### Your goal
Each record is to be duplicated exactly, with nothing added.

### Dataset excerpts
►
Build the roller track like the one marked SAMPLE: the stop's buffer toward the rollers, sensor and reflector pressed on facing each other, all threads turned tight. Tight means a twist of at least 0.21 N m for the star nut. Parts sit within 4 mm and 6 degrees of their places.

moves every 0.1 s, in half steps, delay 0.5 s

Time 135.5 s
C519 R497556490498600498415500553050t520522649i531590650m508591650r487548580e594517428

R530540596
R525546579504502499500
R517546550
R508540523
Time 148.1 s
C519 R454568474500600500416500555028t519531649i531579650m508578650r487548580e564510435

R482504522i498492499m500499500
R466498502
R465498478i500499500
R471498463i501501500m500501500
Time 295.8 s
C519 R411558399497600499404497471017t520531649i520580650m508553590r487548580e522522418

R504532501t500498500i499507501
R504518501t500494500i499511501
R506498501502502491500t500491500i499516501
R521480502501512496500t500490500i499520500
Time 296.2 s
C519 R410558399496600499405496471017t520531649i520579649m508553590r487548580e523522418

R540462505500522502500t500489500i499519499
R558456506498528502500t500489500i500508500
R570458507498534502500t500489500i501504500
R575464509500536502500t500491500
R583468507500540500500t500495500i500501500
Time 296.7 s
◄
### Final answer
Build the roller track like the one marked SAMPLE: the stop's buffer toward the rollers, sensor and reflector pressed on facing each other, all threads turned tight. Tight means a twist of at least 0.21 N m for the star nut. Parts sit within 4 mm and 6 degrees of their places.

moves every 0.1 s, in half steps, delay 0.5 s

Time 135.5 s
C519 R497556490498600498415500553050t520522649i531590650m508591650r487548580e594517428

R530540596
R525546579504502499500
R517546550
R508540523
Time 148.1 s
C519 R454568474500600500416500555028t519531649i531579650m508578650r487548580e564510435

R482504522i498492499m500499500
R466498502
R465498478i500499500
R471498463i501501500m500501500
Time 295.8 s
C519 R411558399497600499404497471017t520531649i520580650m508553590r487548580e522522418

R504532501t500498500i499507501
R504518501t500494500i499511501
R506498501502502491500t500491500i499516501
R521480502501512496500t500490500i499520500
Time 296.2 s
C519 R410558399496600499405496471017t520531649i520579649m508553590r487548580e523522418

R540462505500522502500t500489500i499519499
R558456506498528502500t500489500i500508500
R570458507498534502500t500489500i501504500
R575464509500536502500t500491500
R583468507500540500500t500495500i500501500
Time 296.7 s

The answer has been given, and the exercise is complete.